Meantime, amid continued market uncertainty, Massachusetts postponed till next Tuesday a $700 million fixed-rate note sale which had originally been scheduled to sell tomorrow.

A Los Angeles trader said it will be difficult for many issuers to re-enter the primary market until there is resolution concerning the bailout plan.

"I think they need the bailout, and I think they need to feel like there's not going to be a whole lot of tender option programs coming undone here," the trader said. "For right now, we need to restore some confidence. We need to get that bill passed, and then we need to restore the confidence in the muni market, and that's unfortunately going to take some time. That's not going to happen overnight."

The Treasury market showed losses yesterday, after gains in the stock market. The yield on the benchmark 10-year Treasury note, which opened at 3.58%, was quoted near the end of the session at 3.83%. The yield on the two-year note opened at 1.66%, and was quoted near the end of the session at 1.95%. And the 30-year Treasury bond, which opened at 4.12%, was quoted near the end of the session at 4.31%.

Bill Hornbarger, fixed-income strategist at Wachovia Securities LLC, said that the Treasury market right now is "completely reactionary at this point to the prospects of a bailout plan, but more importantly what it means for stocks."
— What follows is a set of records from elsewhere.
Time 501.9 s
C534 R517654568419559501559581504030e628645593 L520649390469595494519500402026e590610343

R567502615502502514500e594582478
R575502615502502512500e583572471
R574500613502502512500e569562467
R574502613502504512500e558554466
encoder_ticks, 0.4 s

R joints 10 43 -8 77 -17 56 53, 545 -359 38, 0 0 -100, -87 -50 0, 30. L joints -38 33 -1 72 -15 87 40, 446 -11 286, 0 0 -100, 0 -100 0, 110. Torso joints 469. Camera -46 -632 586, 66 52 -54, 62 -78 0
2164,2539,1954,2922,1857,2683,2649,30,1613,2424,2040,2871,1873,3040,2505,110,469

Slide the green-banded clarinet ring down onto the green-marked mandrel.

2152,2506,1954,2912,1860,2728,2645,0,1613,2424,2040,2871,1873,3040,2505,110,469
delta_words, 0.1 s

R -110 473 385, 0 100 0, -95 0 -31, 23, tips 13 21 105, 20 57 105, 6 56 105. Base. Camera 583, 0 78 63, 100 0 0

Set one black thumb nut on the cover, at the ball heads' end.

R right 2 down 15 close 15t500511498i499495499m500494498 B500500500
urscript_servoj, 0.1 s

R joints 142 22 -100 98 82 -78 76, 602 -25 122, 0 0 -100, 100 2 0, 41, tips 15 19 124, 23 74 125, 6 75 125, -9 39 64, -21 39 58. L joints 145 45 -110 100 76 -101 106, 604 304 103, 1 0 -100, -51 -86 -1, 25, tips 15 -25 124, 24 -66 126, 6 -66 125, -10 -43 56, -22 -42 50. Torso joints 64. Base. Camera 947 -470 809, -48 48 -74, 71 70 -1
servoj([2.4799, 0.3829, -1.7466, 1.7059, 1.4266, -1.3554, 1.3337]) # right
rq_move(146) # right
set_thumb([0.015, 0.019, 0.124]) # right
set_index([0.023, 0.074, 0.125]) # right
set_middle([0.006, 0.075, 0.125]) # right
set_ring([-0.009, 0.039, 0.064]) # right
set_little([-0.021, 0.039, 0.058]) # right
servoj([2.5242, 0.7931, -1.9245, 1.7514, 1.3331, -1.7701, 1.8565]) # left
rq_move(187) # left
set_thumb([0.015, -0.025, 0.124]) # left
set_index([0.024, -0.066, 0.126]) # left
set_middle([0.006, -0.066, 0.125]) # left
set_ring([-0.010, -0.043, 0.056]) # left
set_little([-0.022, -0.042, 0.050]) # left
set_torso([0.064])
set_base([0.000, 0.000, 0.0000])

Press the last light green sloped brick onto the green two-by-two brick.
"I think that's where we are today, the fact that there's a little bit better feeling that there's going to be a Plan B, and that the Plan B is going to happen in relatively short order," he said. "I think that's why stocks are up and bonds are down today. Just reversing some of that flight-to-quality bid."

Hornbarger also would not rule out the possibility that the Federal Open Market Committee could issue an emergency cut to the federal funds rate target should the bailout plan fail completely.

"I think the Fed will do anything and everything it can to help the markets and economy through this," he said. "So I think there's things that they can do."

Trades reported by the Municipal Securities Rulemaking Board yesterday showed declines. A dealer sold to a customer Pennsylvania 4.75s of 2027 at 5.08%, up five basis points from where they were sold Monday. A dealer sold to a customer California 5s of 2032 at 5.73%, five basis points higher than where they traded Monday. A dealer sold to a customer Port Authority of New York and New Jersey 5s of 2038 yielded 5.16%, up six basis points from where they were sold Monday.

In economic data released yesterday, the Chicago purchasing managers' index came in at 56.7 in September, after registering 57.9 the previous month. Economists polled by Thomson Reuters had predicted a 53.0 reading for the index,

Also, the consumer confidence index rose to 59.8 in September, after a revised 58.5 the previous month. Economists polled by Thomson Reuters had predicted a 55.0 reading.